Navigate Incident Management Like a Pro: MyFitnessPal's Sr. Director of Engineering Shares Insider Strategies with Lee Atchison
How much time are engineering teams spending on incidents?
Are you trying to set your engineering team free to do their best work? Read our new case study to learn how Blameless can help you do that.

7 Ways Tagging Incidents Can Teach You About System Health

Emily Arnott
|
7.12.2022

One of the most powerful ways to prepare for future incidents is to study and learn from patterns in past incidents. Blameless Reliability Insights highlights these patterns for you, with out-of-the-box dashboards that automatically collect and present all types of statistical information about your incidents.

To supplement the data automatically collected from the incident, you have the ability to freely tag incidents with any useful information for now or in the future – for example, tagging which products are impacted by an incident. For any tag, your dashboard can present reports on:

  • How frequently that tag occurs
  • How severe incidents with that tag are
  • How often that tag occurs alongside another tag
  • And much more!

List of Tags Shown in the Retrospective Details

But what sort of tags should you use? Of course, the answer depends on your organization – every team will have a set of tags that best suit them. As your system grows and changes, the parts of incidents that are most relevant will change too. We’ll get you started with seven categories of tags that are often helpful.

{{download-module}}

1. Service area affected

What it is: when an incident occurs, you can tag which parts of your service were affected. You can tag any part of the service that suffered an outage, a slowdown, a loss of data, or any other disruption to your services.

Example tags: area-checkout, area-login, area-comments, etc.
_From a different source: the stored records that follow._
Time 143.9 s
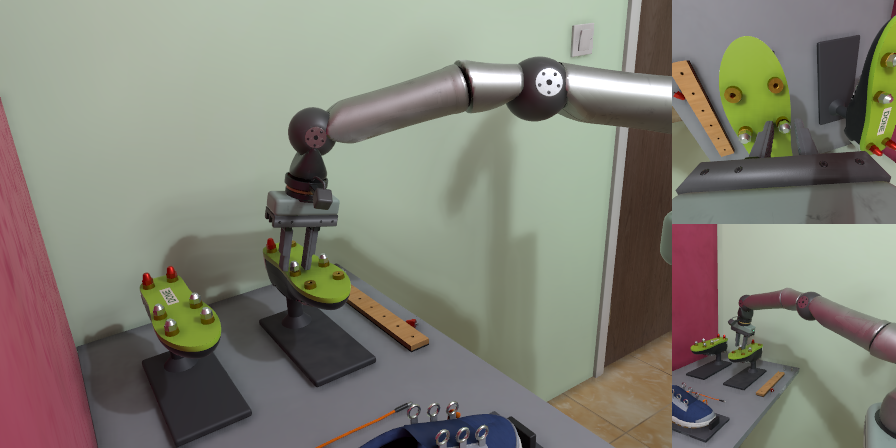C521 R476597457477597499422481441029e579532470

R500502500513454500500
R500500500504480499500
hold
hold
Why it’s useful: if a particular service area keeps experiencing incidents, it suggests that faulty code within that service area could be the cause. This information can help you prioritize bug fixing. You can also understand your customers’ experience better: if one feature is consistently up, and another frequently down, you can better craft SLIs to reflect what your users expect from your service.

2. Contributing factors

What it is: while investigating the incident and building a retrospective, an important step is completing a contributing factor analysis. This will expose the systemic factors that allowed the incident to happen, and guide you to making changes to prevent it from happening again. You can tag your incidents with these contributing factors to see patterns in what frequently causes issues.

Example tags: factor-database, factor-serveroutage, factor-configurationerror, etc.

Why it’s useful: seeing what sort of factors frequently cause incidents can help you prioritize making things more resilient. If many high severity incidents are caused by server outages, it’s a clear sign that you need to investigate upgrading to more reliable servers.

3. Customer types affected

What it is: your service is used differently by different types of customers. You might have a tiered subscription model, where only some customers have access to every feature. Even if all customers have access to everything, your usage data could show that only some types of customers will use specific features.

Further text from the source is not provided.